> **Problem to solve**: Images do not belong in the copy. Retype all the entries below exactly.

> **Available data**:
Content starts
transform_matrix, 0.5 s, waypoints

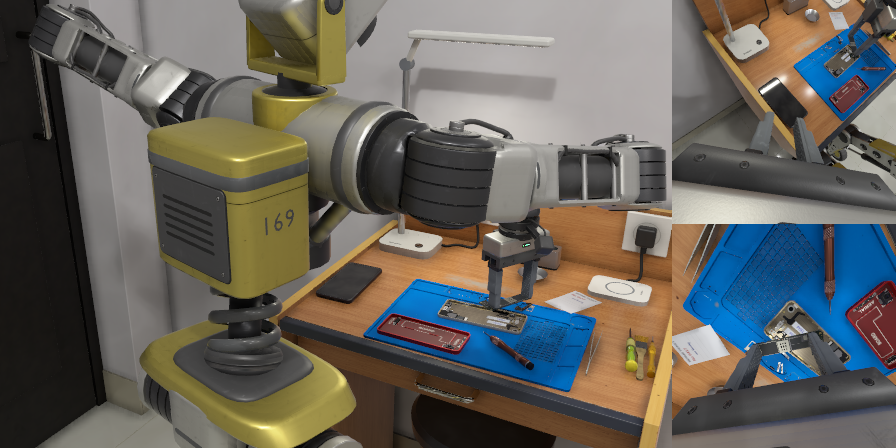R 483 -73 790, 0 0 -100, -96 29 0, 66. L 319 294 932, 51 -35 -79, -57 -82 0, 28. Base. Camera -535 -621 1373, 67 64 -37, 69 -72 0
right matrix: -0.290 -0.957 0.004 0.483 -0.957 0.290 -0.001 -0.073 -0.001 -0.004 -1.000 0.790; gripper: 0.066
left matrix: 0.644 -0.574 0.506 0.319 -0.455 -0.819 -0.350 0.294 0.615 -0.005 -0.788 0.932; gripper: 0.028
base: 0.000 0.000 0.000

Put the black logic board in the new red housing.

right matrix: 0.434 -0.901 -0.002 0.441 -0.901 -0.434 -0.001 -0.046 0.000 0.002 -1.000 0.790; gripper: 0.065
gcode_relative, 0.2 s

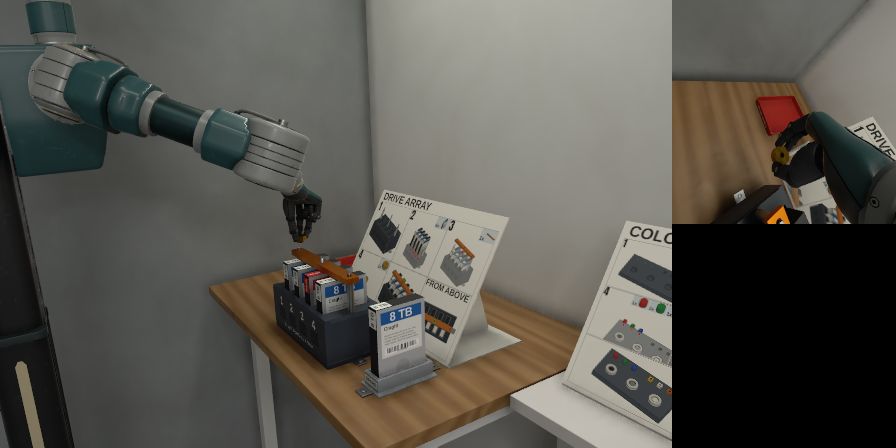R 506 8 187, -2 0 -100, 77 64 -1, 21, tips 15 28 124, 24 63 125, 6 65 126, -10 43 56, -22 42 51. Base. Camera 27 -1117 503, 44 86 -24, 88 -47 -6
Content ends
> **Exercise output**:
transform_matrix, 0.5 s, waypoints

R 483 -73 790, 0 0 -100, -96 29 0, 66. L 319 294 932, 51 -35 -79, -57 -82 0, 28. Base. Camera -535 -621 1373, 67 64 -37, 69 -72 0
right matrix: -0.290 -0.957 0.004 0.483 -0.957 0.290 -0.001 -0.073 -0.001 -0.004 -1.000 0.790; gripper: 0.066
left matrix: 0.644 -0.574 0.506 0.319 -0.455 -0.819 -0.350 0.294 0.615 -0.005 -0.788 0.932; gripper: 0.028
base: 0.000 0.000 0.000

Put the black logic board in the new red housing.

right matrix: 0.434 -0.901 -0.002 0.441 -0.901 -0.434 -0.001 -0.046 0.000 0.002 -1.000 0.790; gripper: 0.065
gcode_relative, 0.2 s

R 506 8 187, -2 0 -100, 77 64 -1, 21, tips 15 28 124, 24 63 125, 6 65 126, -10 43 56, -22 42 51. Base. Camera 27 -1117 503, 44 86 -24, 88 -47 -6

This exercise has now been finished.